A 3D plastic representation of the Twitter and Youtube logo is seen in front of a displayed ISIS flag in this photo illustration in Zenica, Bosnia and Herzegovina, Feb. 3, 2016. Reuters/Dado Ruvic

Since it rose to prominence nearly two years ago, the Islamic State group has distinguished itself from other militant groups through its prolific social media presence. Now, a team of scientists has developed an algorithm that aims to sift through this chaotic online universe and to eventually predict the group’s next attack.

The researchers, led by Neil Johnson, a physicist at the University of Miami, focused on the Russia-based social network Vkontakte, looking for pro-ISIS statements in multiple languages. The reason they chose Vkontakte is because Facebook shuts down pro-ISIS groups and discussions very promptly, and because Vkontakte’s 350 million users are more diverse — culturally and linguistically.

Johnson and his colleagues used a mathematical model — already being used to study groups of interacting objects, such as particles and animals, in the natural world — to sift through the online chatter of pro-ISIS posts each day from mid-2014 until August 2015.

Moreover, instead of focusing only on large social media groups, the researchers manually identified 196 pro-ISIS “aggregates” — a term they used to refer to ad hoc pro-ISIS groups — and then studied how they coalesced and proliferated prior to the onset of an event in the real world.

“It was like watching crystals forming.
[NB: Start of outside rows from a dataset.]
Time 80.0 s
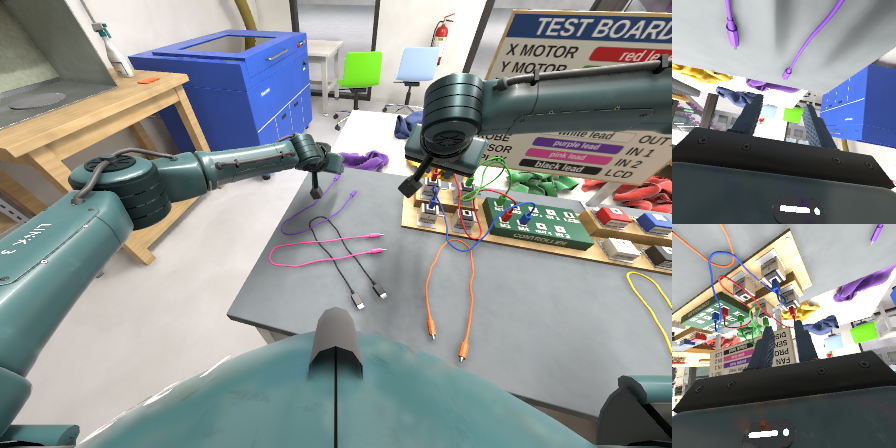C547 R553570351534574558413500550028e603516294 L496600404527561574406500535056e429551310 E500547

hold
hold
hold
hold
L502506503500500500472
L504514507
We were able to see how people were materializing around certain social groups; they were discussing and sharing information — all in real-time,” Johnson said in a statement. “The question is — Can there be a signal of how people are coming collectively together to do something without a proper system in place?”
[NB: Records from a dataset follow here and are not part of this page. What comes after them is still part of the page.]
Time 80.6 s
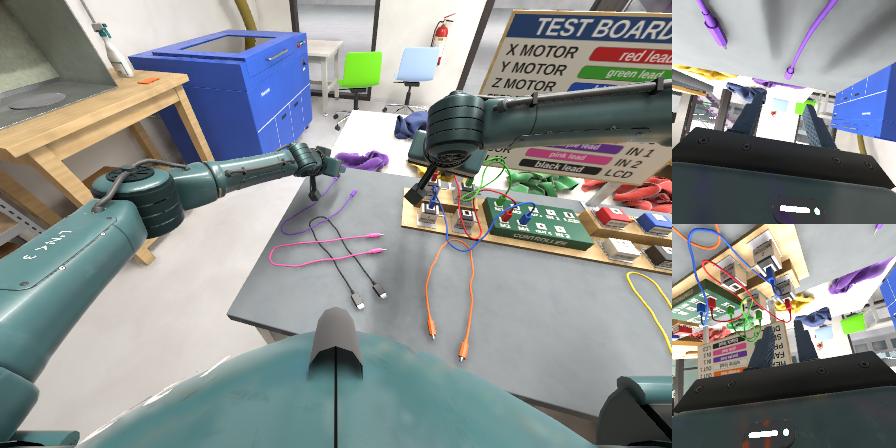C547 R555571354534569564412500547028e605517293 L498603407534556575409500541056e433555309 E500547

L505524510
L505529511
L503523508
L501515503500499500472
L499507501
According to the results published Friday in the journal Science, the answer is yes — at least to a certain extent.

The researchers found that just before an attack takes place, there might be a spike in the formation of these small aggregates. After retroactively analyzing the data, they found that the algorithm could have been used to predict the 2014 attack on the Syrian town of Kobane.

“The main implication of our work is that once you identify the aggregates, you have your hand on the pulse of the entire organization. Instead of having to sift through millions of internet users and tracking specific individuals, an anti-ISIS agency can simply follow the relatively small number of aggregates to gauge what is happening in terms of hard-core global ISIS support,” Johnson wrote in an article published in the Conversation. “Now that we’ve identified a rather precise mathematical equation that describes their evolution, we can start to think about how to intervene.”

However, many still remain unconvinced. Given that the attack on Kobane — a large-scale military incursion — was the sole example cited in the study, it is not yet certain how effective the algorithm would be in predicting smaller terrorist attacks, especially the recent Orlando-style “lone-wolf” attack.

“With military action, if their strategy is to use social media to intimidate, then it makes sense. But with a terrorist attack, we’re often talking about one, two, sometimes a dozen people who are operating out of conditions of secrecy,” J.M. Berger, a fellow at George Washington University’s Program on Extremism, told the New York Times.